LOS ÚLTIMOS COMENDADORES

Cien años más tarde, otro comendador español, Juan de la Mota, tuvo que afrontar una serie de pleitos sobre los bienes de la Orden, a lo que se añadieron las continuas usurpaciones de tierras y bienes de la Orden por parte de los monjes cistercienses del Monasterio de la Santa Espina y de los canónigos de la Orden del Santo Sepulcro de Toro. Tras el sucesor de Juan de la Mota, Juan de Bullón, quien recibió la encomienda de manos del Gran Maestro Ludwig von Erlichausen, llegamos a los dos últimos comendadores de Santa María de Castellanos, ambos pertenecientes a la familia del Castillo, originaria de Cuenca, que protagonizaron el fin oficial de la única encomienda de la Orden Teutónica en tierra ibérica.

El primero de ellos, Diego del Castillo, cedió numerosas hectáreas de tierra, cerca de 750, a favor de Rodrigo Ulloa, primer señor de la Mota, contador mayor de los Reyes Católicos. Aprovechando la hostilidad que los Reyes Católicos sentían por las potentísimas órdenes militares, Ulloa llevó a cabo una importante campaña contra la encomienda, instigando a los vasallos contra el comendador Diego del Castillo. Muy pronto, éste, cansado e impotente frente a tantos pleitos y zancadillas por parte de Rodrigo Ulloa, cedió las tierras a cambio de una renta perpetua.

A la muerte de Diego, en 1514, le sucedió como último Comendador su sobrino Constantino del Castillo, que, entusiasta del cargo, recuperó muchas de las propiedades de la encomienda, gracias también al favor del Papa León X, quien le concedió prestigiosos cargos en el interior de los Sagrados Palacios: conde del Sacro Palacio Lateranense, noble del Sacro Palacio Apostólico, familiar y escudero pontificio.

Las crecientes dificultades políticas y económicas que la Orden Teutónica debía afrontar en los territorios de Europa nororiental –durante siglos sometidos a su dominio– facilitaron la alienación de las posesiones españolas

Sin embargo, Constantino no consiguió recuperar el prestigio de la encomienda Teutónica, y quizás centrándose más en el objetivo de conseguir gloria personal que en el interés general de la misma, contribuyó a su desaparición. Con el consentimiento del Papa, proyectaba poner bajo la protección de la Santa Sede los territorios de la Encomienda: la ocasión llegó cuando en 1523 una delegación de caballeros teutónicos enviados por el Gran Maestre visitó Santa María de Castellanos.
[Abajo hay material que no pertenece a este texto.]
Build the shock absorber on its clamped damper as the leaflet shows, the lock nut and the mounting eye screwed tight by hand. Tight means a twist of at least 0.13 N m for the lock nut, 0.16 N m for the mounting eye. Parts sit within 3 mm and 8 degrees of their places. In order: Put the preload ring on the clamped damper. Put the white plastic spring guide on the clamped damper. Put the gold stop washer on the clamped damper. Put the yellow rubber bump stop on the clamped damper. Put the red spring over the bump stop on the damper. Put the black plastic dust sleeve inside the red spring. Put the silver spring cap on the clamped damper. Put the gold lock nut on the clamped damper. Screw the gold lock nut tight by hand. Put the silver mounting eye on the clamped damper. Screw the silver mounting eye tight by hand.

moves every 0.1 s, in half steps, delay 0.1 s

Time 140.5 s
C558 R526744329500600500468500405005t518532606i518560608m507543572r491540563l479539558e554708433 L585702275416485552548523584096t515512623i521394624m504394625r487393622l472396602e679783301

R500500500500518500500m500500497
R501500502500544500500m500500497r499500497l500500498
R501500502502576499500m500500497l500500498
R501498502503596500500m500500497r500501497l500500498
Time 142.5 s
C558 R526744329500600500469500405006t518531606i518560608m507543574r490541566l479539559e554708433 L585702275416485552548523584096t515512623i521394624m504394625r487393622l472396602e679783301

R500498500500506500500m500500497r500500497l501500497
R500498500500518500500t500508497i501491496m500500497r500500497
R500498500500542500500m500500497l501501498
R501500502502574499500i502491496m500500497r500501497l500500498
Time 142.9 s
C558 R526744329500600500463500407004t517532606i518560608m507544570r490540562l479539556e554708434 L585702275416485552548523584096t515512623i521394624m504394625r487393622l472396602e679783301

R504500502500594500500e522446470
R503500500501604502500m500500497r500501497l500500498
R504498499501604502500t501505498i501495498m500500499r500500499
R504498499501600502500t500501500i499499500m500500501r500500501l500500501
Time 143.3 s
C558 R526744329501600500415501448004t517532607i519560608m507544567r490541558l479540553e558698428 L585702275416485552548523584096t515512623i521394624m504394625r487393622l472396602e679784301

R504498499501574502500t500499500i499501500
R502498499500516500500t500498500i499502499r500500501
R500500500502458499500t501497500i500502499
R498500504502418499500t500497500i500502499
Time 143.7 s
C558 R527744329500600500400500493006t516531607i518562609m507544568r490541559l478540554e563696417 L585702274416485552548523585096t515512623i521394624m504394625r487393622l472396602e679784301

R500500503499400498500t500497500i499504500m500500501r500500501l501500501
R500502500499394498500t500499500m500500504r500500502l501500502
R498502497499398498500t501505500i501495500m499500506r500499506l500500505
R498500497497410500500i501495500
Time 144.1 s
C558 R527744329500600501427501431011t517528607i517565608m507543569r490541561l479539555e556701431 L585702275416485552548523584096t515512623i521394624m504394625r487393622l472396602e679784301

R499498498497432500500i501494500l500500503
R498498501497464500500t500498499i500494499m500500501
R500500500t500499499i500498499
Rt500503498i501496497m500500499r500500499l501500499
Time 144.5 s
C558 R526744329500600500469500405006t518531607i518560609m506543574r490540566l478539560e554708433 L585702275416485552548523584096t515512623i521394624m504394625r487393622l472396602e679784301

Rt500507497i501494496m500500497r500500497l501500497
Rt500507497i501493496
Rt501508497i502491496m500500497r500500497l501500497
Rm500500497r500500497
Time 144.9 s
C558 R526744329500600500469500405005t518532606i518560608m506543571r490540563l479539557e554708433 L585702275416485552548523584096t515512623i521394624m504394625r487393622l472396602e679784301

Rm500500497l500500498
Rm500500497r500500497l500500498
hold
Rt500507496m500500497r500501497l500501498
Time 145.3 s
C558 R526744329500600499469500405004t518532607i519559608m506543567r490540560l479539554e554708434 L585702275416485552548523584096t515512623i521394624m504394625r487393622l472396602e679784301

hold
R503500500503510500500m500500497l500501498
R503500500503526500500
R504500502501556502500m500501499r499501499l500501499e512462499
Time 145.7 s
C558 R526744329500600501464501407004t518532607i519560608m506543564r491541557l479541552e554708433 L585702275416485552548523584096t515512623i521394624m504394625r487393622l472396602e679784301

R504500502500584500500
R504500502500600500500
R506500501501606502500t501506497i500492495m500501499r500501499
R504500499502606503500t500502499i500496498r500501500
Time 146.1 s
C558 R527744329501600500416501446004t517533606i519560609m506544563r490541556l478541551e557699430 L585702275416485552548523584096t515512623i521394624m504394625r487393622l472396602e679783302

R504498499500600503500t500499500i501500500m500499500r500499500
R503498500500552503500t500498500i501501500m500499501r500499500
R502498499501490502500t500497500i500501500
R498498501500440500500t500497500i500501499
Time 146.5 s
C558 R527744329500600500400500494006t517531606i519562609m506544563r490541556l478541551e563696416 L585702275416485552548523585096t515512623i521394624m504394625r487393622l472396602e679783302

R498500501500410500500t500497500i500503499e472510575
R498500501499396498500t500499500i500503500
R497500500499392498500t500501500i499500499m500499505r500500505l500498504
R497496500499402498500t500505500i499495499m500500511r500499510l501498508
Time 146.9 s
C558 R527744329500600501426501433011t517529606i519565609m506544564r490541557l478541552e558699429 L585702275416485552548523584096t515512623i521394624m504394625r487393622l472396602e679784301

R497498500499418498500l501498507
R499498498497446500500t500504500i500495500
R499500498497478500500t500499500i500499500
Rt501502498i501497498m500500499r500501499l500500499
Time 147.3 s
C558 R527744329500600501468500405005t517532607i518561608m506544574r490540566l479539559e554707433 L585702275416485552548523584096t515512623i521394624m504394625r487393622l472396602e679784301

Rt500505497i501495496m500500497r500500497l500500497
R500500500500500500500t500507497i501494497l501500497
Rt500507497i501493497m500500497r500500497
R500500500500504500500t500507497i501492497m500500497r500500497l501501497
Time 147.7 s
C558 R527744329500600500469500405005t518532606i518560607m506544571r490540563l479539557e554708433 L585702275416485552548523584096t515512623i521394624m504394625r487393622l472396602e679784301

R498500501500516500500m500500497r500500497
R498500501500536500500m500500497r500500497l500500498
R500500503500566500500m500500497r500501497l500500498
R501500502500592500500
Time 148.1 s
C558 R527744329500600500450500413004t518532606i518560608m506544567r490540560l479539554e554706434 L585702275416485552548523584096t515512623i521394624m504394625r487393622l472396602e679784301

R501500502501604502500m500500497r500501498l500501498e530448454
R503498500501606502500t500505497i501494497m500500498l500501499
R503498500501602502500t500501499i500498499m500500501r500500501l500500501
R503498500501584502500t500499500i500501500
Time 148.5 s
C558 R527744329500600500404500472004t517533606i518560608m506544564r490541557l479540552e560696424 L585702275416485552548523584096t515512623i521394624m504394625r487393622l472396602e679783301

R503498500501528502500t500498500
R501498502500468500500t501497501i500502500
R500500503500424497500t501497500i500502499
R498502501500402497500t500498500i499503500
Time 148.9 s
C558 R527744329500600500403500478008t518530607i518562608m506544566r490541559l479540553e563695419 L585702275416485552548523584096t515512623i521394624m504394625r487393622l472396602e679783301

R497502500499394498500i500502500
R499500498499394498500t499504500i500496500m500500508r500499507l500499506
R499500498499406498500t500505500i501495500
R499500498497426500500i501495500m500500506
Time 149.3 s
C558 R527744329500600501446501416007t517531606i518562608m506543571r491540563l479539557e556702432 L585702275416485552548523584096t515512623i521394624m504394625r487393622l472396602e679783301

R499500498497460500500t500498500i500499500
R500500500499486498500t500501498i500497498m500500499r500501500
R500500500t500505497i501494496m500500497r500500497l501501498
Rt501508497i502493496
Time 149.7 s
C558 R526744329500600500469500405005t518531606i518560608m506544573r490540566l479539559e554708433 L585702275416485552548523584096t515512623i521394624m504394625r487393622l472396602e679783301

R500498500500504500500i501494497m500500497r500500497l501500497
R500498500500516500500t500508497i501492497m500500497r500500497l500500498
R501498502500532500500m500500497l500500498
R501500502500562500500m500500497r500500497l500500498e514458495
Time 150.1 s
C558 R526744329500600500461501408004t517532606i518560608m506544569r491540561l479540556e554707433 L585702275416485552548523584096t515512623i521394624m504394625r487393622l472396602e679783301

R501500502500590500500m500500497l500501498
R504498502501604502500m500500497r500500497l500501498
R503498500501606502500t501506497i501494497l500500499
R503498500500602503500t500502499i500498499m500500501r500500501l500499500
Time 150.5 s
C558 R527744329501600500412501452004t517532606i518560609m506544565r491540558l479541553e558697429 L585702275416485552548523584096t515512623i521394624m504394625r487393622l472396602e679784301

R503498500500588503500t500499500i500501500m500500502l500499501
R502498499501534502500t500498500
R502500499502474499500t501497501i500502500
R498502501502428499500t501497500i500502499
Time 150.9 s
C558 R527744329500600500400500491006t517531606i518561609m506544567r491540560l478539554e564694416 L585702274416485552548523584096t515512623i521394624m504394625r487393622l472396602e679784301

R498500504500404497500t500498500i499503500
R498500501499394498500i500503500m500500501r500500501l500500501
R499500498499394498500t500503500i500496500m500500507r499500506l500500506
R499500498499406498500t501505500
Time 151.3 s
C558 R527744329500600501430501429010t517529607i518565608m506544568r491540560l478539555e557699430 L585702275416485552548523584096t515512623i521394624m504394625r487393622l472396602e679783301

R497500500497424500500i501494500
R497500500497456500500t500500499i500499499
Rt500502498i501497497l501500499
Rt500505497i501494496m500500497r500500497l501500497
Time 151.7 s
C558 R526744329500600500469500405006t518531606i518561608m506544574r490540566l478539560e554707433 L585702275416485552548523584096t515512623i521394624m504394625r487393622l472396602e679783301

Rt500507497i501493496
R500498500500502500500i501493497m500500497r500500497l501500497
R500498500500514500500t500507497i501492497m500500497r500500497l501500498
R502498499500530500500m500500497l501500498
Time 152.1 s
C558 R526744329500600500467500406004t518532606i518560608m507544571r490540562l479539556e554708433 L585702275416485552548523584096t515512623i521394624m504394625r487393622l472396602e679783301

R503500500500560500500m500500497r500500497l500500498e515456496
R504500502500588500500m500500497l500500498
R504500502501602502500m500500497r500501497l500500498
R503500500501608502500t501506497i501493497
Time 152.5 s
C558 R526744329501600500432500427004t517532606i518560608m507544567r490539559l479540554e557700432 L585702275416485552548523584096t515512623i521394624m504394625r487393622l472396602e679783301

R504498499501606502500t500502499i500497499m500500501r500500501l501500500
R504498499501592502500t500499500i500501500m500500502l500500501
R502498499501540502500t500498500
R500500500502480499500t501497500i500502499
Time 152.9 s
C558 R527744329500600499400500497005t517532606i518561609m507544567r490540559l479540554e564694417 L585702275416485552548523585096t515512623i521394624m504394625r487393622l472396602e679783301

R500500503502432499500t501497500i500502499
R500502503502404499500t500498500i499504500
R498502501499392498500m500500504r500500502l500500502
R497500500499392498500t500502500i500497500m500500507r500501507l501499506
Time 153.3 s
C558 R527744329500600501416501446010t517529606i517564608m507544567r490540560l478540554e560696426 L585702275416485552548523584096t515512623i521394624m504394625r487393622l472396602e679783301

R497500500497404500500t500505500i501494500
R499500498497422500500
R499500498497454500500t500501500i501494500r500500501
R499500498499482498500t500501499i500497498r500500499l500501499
El comendador Constantino manifestó la enorme dificultad de proteger los bienes de la encomienda, ya muy deteriorada, y propuso la creación de siete capellanías perpetuas presididas por un Capellán Mayor que sería auxiliado por otros capellanes y dos sacristanes, retribuyendo la dotación con una cantidad que no pasaría de 120 ducados de oro de Zamora, todo ello bajo la protección del Papa.

Las crecientes dificultades políticas y económicas que la Orden Teutónica debía afrontar en los territorios de Europa nororiental –durante siglos sometidos a su dominio– facilitaron la alienación de las posesiones españolas, consideradas demasiado lejanas y difícilmente gestionables y controlables.

El Papa Pablo IV aprobó en su bula de 5 mayo de 1556 la propuesta de Constantino, y decretó la extinción de la encomienda de la Orden Teutónica de Santa María de Castellanos de la Mota. El último comendador, Constantino del Castillo, conservó el título hasta su muerte, que tuvo lugar nueve años después en Cuenca, su ciudad natal, donde fue sepultado en la capilla de Santa Elena, aún hoy visitable en el interior de la catedral.